The stories of relatively small-bore grifting that surrounds the current administration and its coronavirus response—the investor who ripped off “not for medical use” labels from inadequate masks, the standard self-dealing—feel all too representative of the Trump era. It feels inevitable that having Trump, who is so rich and so famous because of his unpunished grifting, in the Oval Office would inspire hundreds of lesser crooks to imitate him, knowing that a country that allows such an obvious fraud to become president would probably let them get away with the same crimes. But there are daily, ongoing grifts that pre-date Trump’s election, perpetrated by major American institutions. Of these, there is no deadlier scam than the American health care system. Drug companies will soak patients for the crime of wanting to stay alive. Hospitals will charge completely made-up prices for coronavirus tests and treatment. Insurance companies will find ways not to cover treatment. All the while, people will continue to avoid care because they know the ruin that faces them if they seek it. If the pandemic doesn’t shake us out of this madness, maybe nothing will.
 
The haircut/re-opening "protests" were heavily astroturfed, for what it's worth.

I said that here the minute they started and was basically yelled at for not comprehending their economic anxiety.
 
I said that here the minute they started and was basically yelled at for not comprehending their economic anxiety.
Yeah. But your overall point is well taken; there are people in America who were going to find a way to be pissed off and non-compliant with this no matter what.
 
In positive news for a moment...

https://www.yahoo.com/huffpost/kentucky-democrats-flip-state-senate-suburbs-180927182.html

Democrats won a special election to fill a vacant Kentucky state Senate seat this week, flipping a district Republicans held for decades and signaling that the suburban shift that helped create a blue wave in 2018’s midterm elections may continue in 2020.
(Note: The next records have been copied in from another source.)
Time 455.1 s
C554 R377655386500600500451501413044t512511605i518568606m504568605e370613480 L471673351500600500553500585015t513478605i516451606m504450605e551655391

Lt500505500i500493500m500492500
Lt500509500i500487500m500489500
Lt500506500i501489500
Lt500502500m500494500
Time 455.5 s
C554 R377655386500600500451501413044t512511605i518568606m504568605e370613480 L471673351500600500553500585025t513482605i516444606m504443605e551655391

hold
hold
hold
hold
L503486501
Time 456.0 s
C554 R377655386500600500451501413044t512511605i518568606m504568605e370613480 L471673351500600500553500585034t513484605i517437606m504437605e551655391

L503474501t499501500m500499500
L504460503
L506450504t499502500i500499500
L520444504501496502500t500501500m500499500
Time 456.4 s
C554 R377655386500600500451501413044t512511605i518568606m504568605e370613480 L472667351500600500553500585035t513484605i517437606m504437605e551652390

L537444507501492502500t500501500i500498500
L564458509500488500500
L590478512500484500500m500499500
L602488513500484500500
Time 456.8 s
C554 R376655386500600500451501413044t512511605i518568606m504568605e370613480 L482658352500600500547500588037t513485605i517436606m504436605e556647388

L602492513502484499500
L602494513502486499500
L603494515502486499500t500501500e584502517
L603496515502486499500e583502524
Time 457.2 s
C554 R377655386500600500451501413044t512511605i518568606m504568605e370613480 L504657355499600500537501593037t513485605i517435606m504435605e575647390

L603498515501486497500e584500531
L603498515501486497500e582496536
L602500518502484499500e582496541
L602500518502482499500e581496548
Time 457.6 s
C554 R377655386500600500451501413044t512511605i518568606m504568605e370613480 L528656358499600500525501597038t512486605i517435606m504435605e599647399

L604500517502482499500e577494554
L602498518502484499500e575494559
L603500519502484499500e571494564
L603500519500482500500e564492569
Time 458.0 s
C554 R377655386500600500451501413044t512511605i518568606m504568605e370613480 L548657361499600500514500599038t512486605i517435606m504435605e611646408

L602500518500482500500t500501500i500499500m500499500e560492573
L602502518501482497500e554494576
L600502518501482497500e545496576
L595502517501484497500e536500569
Dr. Karen Berg defeated Republican candidate Bill Ferko by 14 points to win the race to replace longtime GOP state Sen. Ernie Harris, who retired in April after holding the seat in suburban Louisville for 25 years. Berg narrowly lost to Harris in the 2018 general election, but will now hold the seat until that term expires in 2022. The win marked the first time Kentucky Democrats have flipped a state Senate seat since 2010.

Berg’s victory, which was announced Tuesday after officials finished counting absentee ballots in the June 23 election, will barely dent Republicans’ grip on the Kentucky state Senate, where the GOP still holds a supermajority. But it is the latest sign of trouble for the GOP in the suburbs of Kentucky’s largest city and may foreshadow further problems for the party in November as its suburban base continues to erode under President Donald Trump.